Clearly, the extremes are visible. But I think it’s quite hard to tell the difference between a team that is, say 25% above average and one that is 25% below average. I think I’d even go so far as to say it’s challenging to observe a difference from the outside between a 50% above and 50% below team. (The fact that it’s impossible to define what “50% above average software team” even mean goes to my point…) And yet, the difference between a 25% above average and 25% below average team is probably significant, and is likely the difference between profit and loss for many companies that employ software teams.
I’ve always been a big baseball fan, and in particular a fan of baseball statistics. In retrospect, one thing about baseball stats that was very appealing to me as a child was their lack of ambiguity. It is very clear what a baseball player is there to do – win baseball games – and so the goal of messing with baseball statistics is also clear – identify what a player does that makes the team more likely to win.
One thing you learn almost immediately is how small the differences between a good and a bad player are.
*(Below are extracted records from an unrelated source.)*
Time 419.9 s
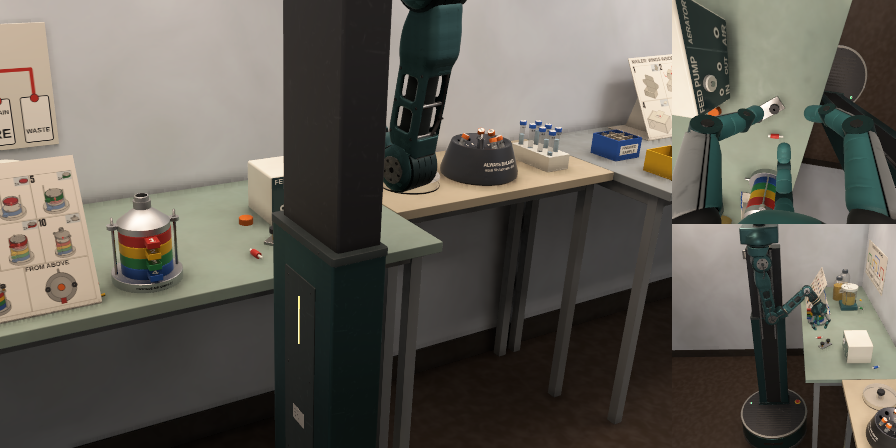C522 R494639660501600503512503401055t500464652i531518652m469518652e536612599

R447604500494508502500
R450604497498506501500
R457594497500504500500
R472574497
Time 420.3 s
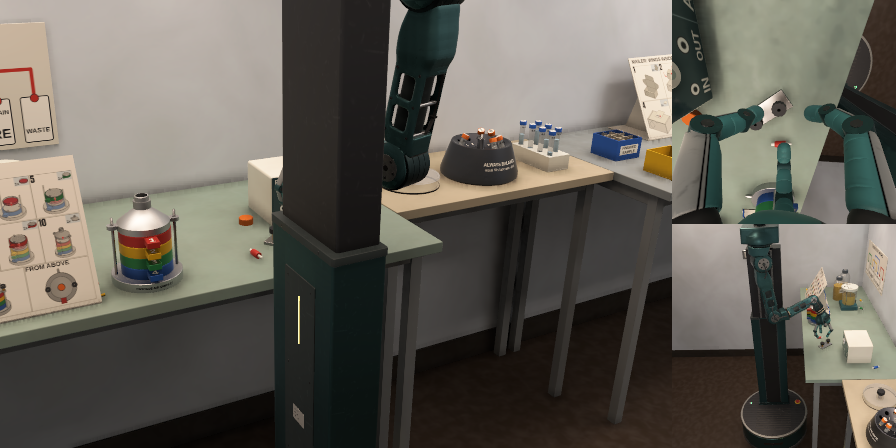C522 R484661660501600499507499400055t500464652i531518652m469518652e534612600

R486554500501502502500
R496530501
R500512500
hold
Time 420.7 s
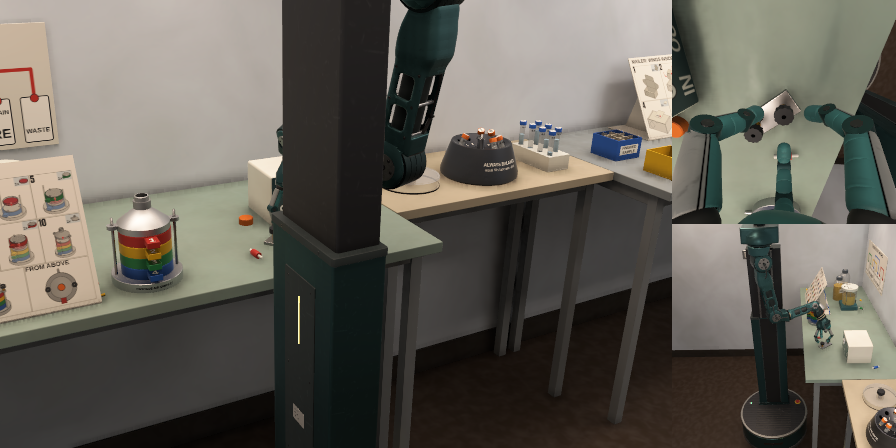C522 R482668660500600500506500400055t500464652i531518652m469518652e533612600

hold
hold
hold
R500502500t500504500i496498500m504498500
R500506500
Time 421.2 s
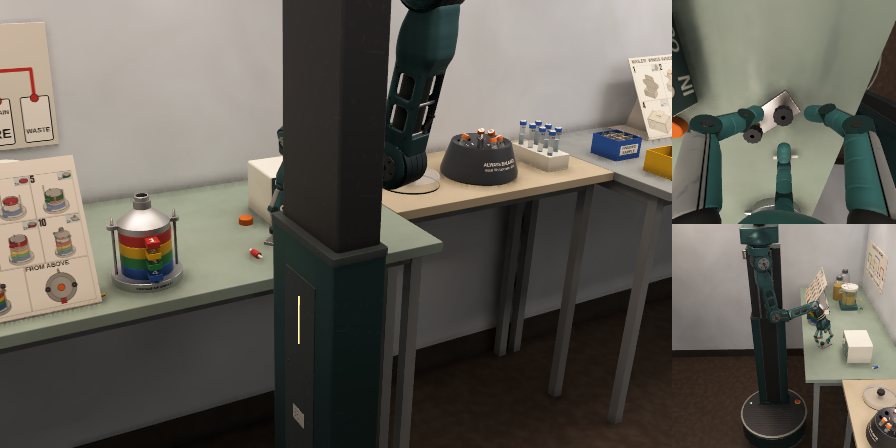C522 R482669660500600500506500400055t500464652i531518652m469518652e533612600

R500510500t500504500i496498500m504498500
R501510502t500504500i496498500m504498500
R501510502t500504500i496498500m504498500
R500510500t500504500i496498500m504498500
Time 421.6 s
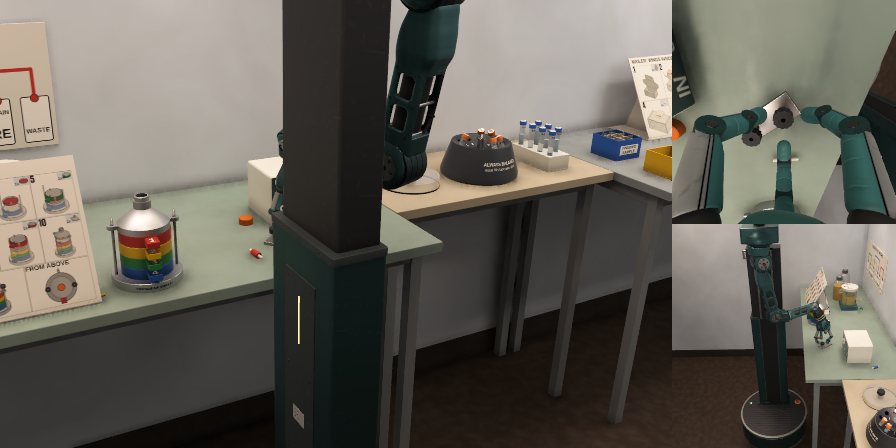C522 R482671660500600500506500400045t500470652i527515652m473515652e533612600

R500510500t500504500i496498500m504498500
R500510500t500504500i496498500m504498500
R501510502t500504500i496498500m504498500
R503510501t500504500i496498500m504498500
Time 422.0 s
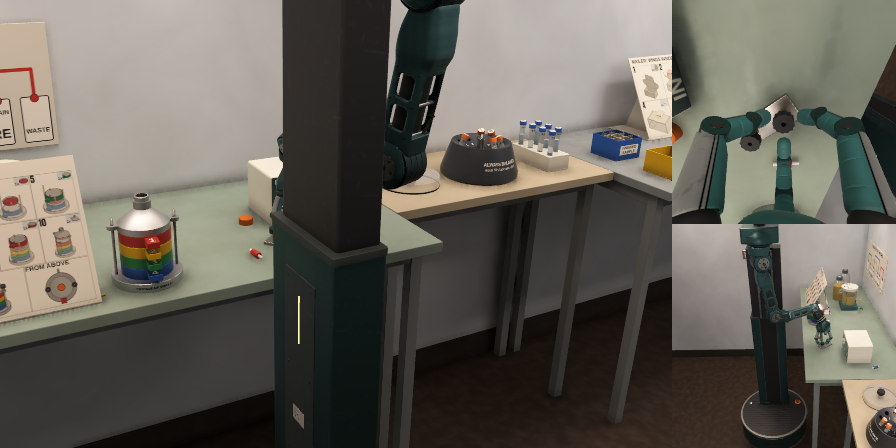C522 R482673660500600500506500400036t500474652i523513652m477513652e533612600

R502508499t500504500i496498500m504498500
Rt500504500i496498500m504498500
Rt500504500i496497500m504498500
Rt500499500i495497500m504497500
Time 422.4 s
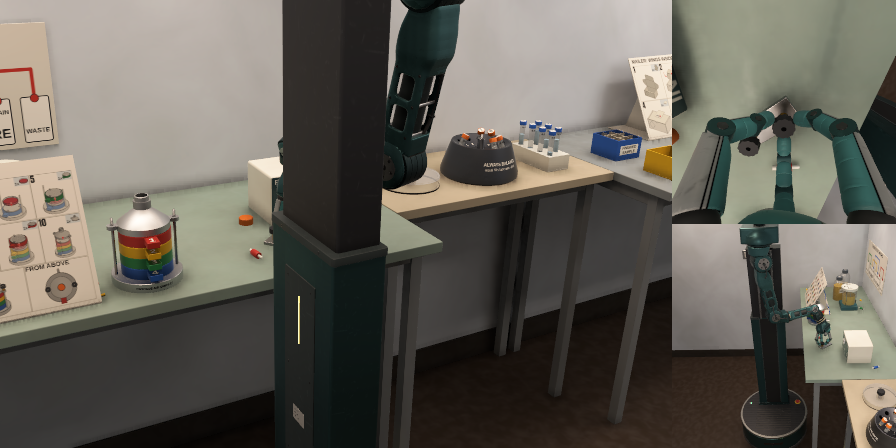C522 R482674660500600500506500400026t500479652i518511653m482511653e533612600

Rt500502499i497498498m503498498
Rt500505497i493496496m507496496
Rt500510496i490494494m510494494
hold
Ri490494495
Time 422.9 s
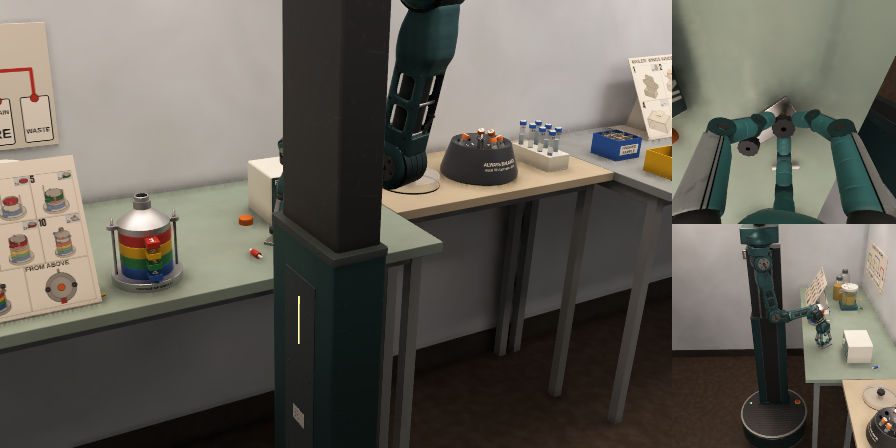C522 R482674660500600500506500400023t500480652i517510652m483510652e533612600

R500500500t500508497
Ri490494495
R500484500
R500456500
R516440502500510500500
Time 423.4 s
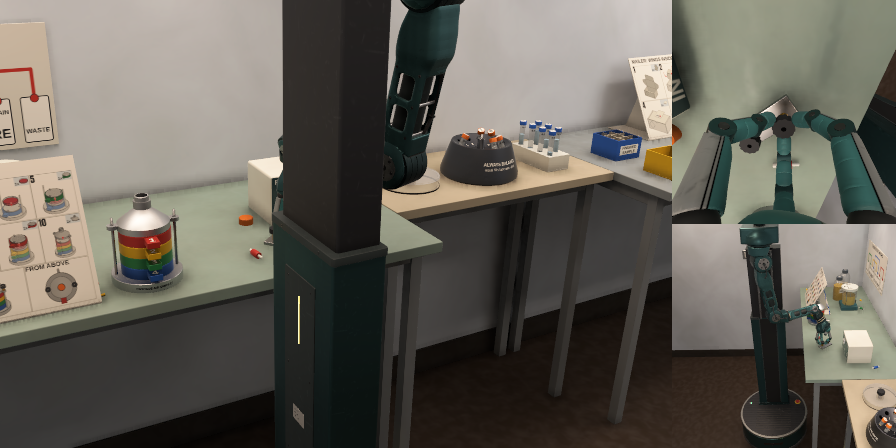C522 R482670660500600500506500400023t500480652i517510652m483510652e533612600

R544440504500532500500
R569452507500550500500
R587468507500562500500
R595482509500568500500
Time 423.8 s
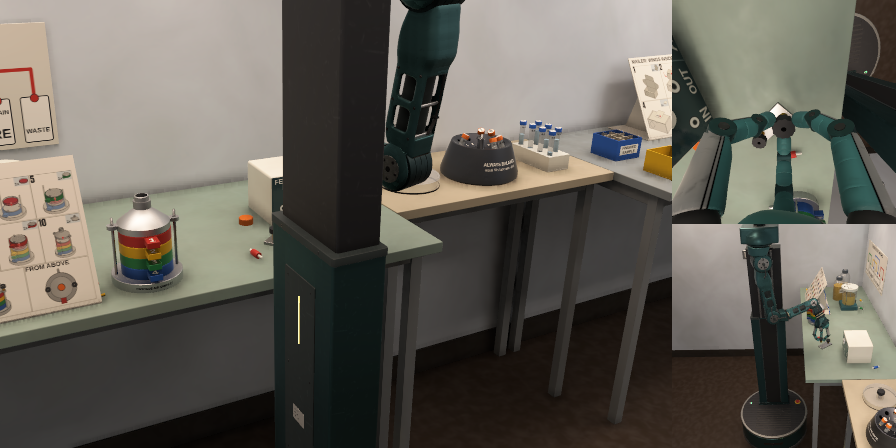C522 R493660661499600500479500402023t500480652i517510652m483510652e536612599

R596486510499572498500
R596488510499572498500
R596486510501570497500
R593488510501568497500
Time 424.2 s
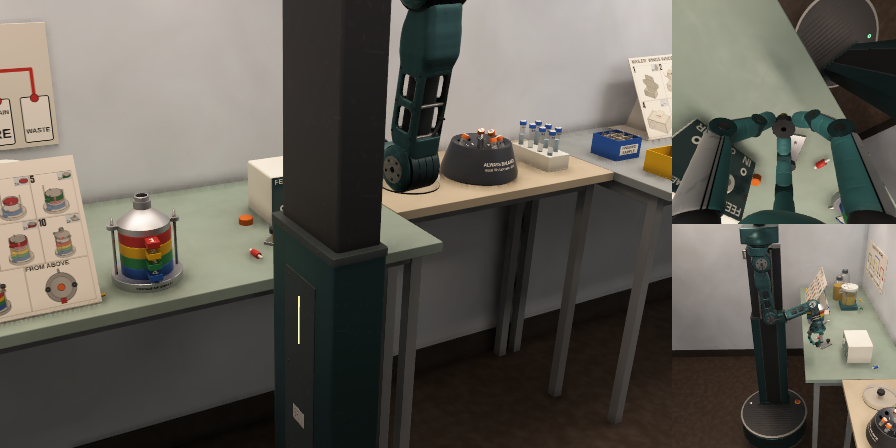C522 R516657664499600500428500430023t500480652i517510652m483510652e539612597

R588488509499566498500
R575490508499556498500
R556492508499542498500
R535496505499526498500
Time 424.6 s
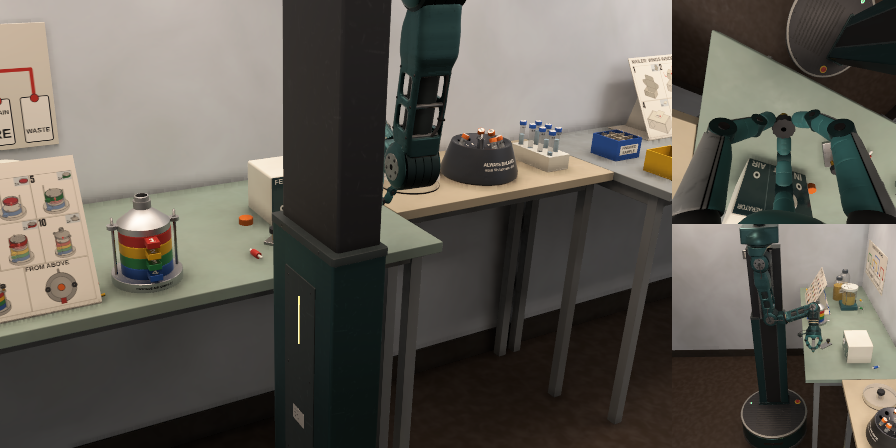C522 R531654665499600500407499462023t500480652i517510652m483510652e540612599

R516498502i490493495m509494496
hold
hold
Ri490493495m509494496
One extra hit a week is the difference between a star and somebody struggling to stay in the majors. It’s nearly impossible to tell by watching one game who the stars are if you don’t already know.
For decades and decades, there were no meaningful statistics kept about baseball fielding. Over the last twenty years or so, as those statistics have rolled out, it’s often been the case that there’s a sharp difference between judgments based on eyeballs and judgements based on data. We see a spectacular play where a shortstop makes a diving grab. And we know in our head that the fact that there was a diving grab doesn’t mean anything other than a fun highlight. We know that a shortstop with quicker reflexes might have made the play look routine. We know that a shortstop with more knowledge might have known to stand where the ball was going and made the play look even easier. But it’s very hard to put all those pieces together to make a clear picture of skill over time, and so there’s an inevitable tendency to reward the effort of the diving grab because the effort is so easy to see.
And so it is with software teams. We don’t have metrics that effectively measure how well a team is performing. From the outside, you see at best that tickets get done and bugs get fixed, but you can’t tell whether a team with metaphorical quicker reflexes might have done the same thing and made it look easier.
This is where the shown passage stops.